Я смотрел на эти трофеи, привезенные домой моряками, но думал не о них, а о загадочной Маргарет Хэнен, которая "вогнала в гроб" мужа и от которой отвернулась вся ее семья. Она не пьет. В чем же тут дело? Может быть, причиной этому какая-нибудь ужасающая жестокость? Или неслыханная измена мужу? Или страшное преступление - из тех, что в старые времена случались в деревнях?

Я высказал вслух свои догадки, но миссис Росс на все только отрицательно качала головой.

- Нет, ничего подобного, - сказала она. - Маргарет была примерной женой и доброй матерью, и я уверена, что она во всю свою жизнь и мухи не обидела. Она и детей воспитала в страхе божием и всех вывела в люди. Беда в том, что она свихнулась, стала настоящей идиоткой.

И миссис Росс выразительно постучала пальцем по лбу, чтобы наглядно показать, что у Маргарет голова не в порядке.

- Но я разговаривал с нею сегодня, и, по-моему, она разумная женщина и удивительно бодрая для своих лет.
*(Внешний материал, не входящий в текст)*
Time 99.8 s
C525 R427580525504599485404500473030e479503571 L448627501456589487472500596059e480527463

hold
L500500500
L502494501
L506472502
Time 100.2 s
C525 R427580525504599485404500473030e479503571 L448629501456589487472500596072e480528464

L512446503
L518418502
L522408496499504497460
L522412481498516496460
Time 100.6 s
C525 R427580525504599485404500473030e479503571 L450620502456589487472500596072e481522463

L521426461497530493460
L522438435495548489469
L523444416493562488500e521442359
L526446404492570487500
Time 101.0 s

- Да, это все верно, - спокойно подтвердила миссис Росс. - Я не про это говорю, а про ее неслыханное, безбожное упрямство. Такой упрямой женщины, как Маргарет, во всем свете не сыщете. И все - из-за имени Сэмюэль. Так звали ее младшего и, говорят, самого любимого брата, - того, что наложил на себя руки из-за ошибки пастора, потому что пастор не зарегистрировал в Дублине нашу новую церковь. Кажется, ясно было, что имя Сэмюэль - несчастливое. Так нет же, Маргарет не хотела с этим согласиться. Сколько было разговоров еще тогда, когда она окрестила Сэмюэлем своего первого ребенка - того, что умер от крупа. И можете себе представить после этого она взяла да и назвала следующего сына тоже Сэмюэлем! Этот второй прожил только три года - упал в котел с кипятком и сварился насмерть, а все ведь из-за ее проклятого, дурацкого упрямства! Непременно ей надо было иметь Сэмюэля! Вот и схоронила четырех сыновей! После смерти первого мальчика родная мать в ногах у нее валялась, просила, заклинала ее не называть следующего этим именем. Но ее никак нельзя было уломать. Маргарет Хэнен всегда стояла на своем, а в особенности, когда дело касалось имени Сэмюэль.
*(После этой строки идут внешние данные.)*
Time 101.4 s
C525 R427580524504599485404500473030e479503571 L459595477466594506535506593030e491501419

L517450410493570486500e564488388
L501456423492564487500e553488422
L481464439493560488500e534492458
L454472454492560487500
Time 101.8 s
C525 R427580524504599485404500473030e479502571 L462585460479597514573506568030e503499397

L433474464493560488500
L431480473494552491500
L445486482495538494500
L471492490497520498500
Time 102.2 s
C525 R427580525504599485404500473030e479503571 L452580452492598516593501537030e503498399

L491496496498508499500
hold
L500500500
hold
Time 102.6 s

Она была просто помешана на этом имени. Ведь, когда крестили ее второго мальчика - того, что потом сварился, то все соседи и родня, все, кроме тех, кто жил в доме, встали и ушли, ушли в ту самую минуту, когда священник спросил ее, какое имя дать ребенку и она ответила: "Сэмюэль". Да. Все встали и ушли. А тетка Фэнни, сестра ее матери, на пороге обернулась и сказала громко, так, что все слышали: "И зачем она хочет загубить младенца?". Священник тоже слышал, и ему стало неприятно (он потом говорил это моему Лэрри), но что поделаешь, раз так хотела мать? Нет такого закона, который запрещал бы матери назвать своего ребенка, как ей хочется.
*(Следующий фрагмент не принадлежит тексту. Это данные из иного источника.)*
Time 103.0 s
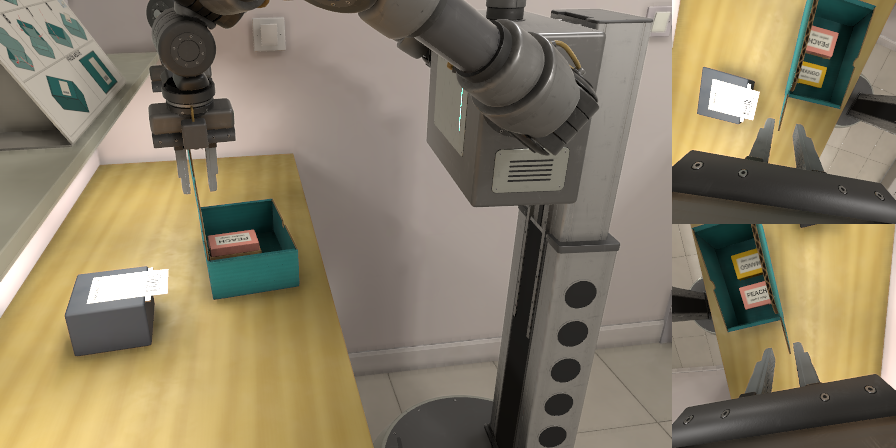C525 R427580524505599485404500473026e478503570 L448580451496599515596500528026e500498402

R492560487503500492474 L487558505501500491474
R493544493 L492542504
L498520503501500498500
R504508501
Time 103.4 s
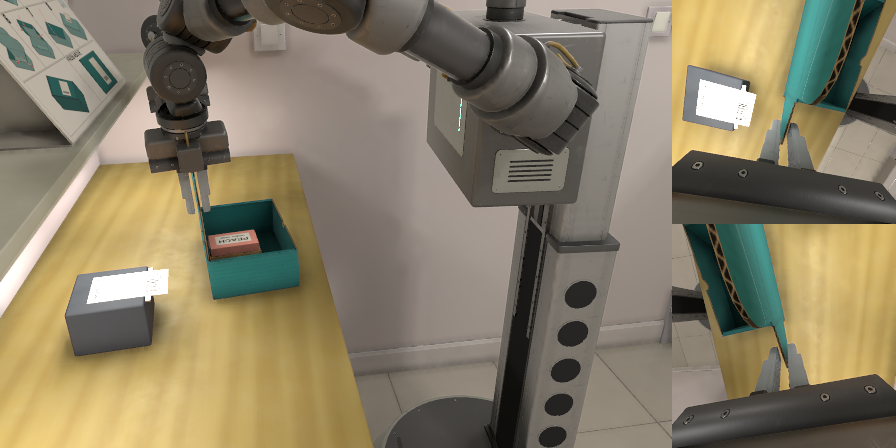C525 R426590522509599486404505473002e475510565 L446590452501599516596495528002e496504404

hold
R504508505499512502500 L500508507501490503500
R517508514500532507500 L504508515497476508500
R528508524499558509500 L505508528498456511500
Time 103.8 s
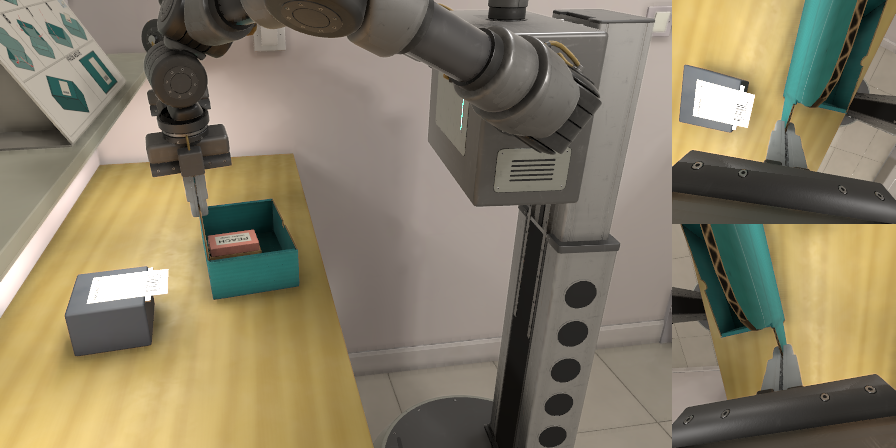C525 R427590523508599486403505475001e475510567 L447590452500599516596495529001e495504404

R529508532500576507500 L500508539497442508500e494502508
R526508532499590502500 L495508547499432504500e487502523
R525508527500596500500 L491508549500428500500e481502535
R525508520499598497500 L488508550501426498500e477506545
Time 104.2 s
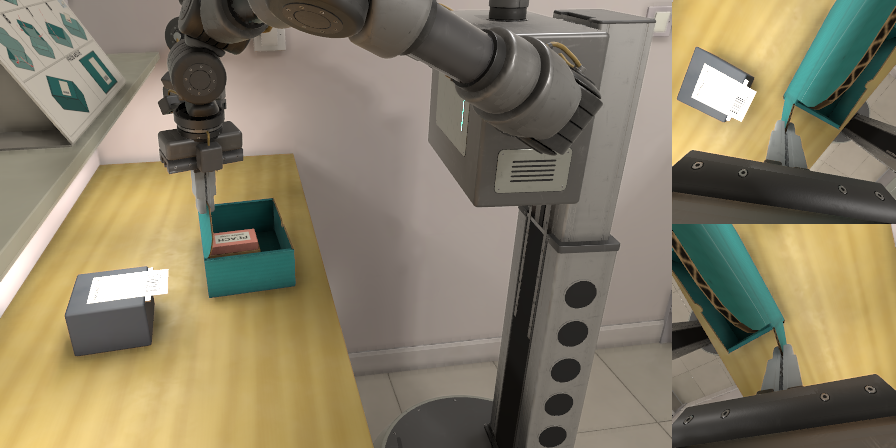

А третьего сына она разве не назвала Сэмюэль? А когда он погиб в море около мыса Доброй Надежды, разве она не пошла против природы и не родила четвертого? Вы подумайте, - ей было сорок семь лет, и в сорок семь лет она родила! В сорок семь лет! Срам да и только!

На другое утро я уже от Клары услышал рассказ о смерти любимого брата Маргарет Хэнен. И в течение недели, расспрашивая то того, то другого, я постепенно узнал эту трагическую историю.

Сэмюэль Данди был самым младшим из четырех братьев Маргарет, и, по словам Клары, Маргарет души в нем не чаяла. Он был шкипером каботажного парусника и перед уходом в плавание женился на Агнес Хьюит. По описанию Клары, Агнес была маленькая женщина с тонким личиком, очень хрупкая, нервная и болезненно впечатлительная. Они с Сэмюэлем первые венчались в "новой" церкви, и после двухнедельного медового месяца Сэмюэль, поцеловав жену, ушел в море на большом четырехмачтовам барке "Лохбэнк".

Из-за этой самой "новой" церкви и вышла ошибка у пастора. Виноват был не только он, - как потом объяснял один из старшин, - но и Кафлинская пресвитерия, в которую входили все пятнадцать церквей на острове Мак-Гилл и материке. Дело было так: старая церковь совсем развалилась, и ее снесли, а на том же фундаменте построили новую. Ни священник, ни пресвитерия никак не могли предположить, что новая церковь с точки зрения закона представляет собой нечто другое, чем старая.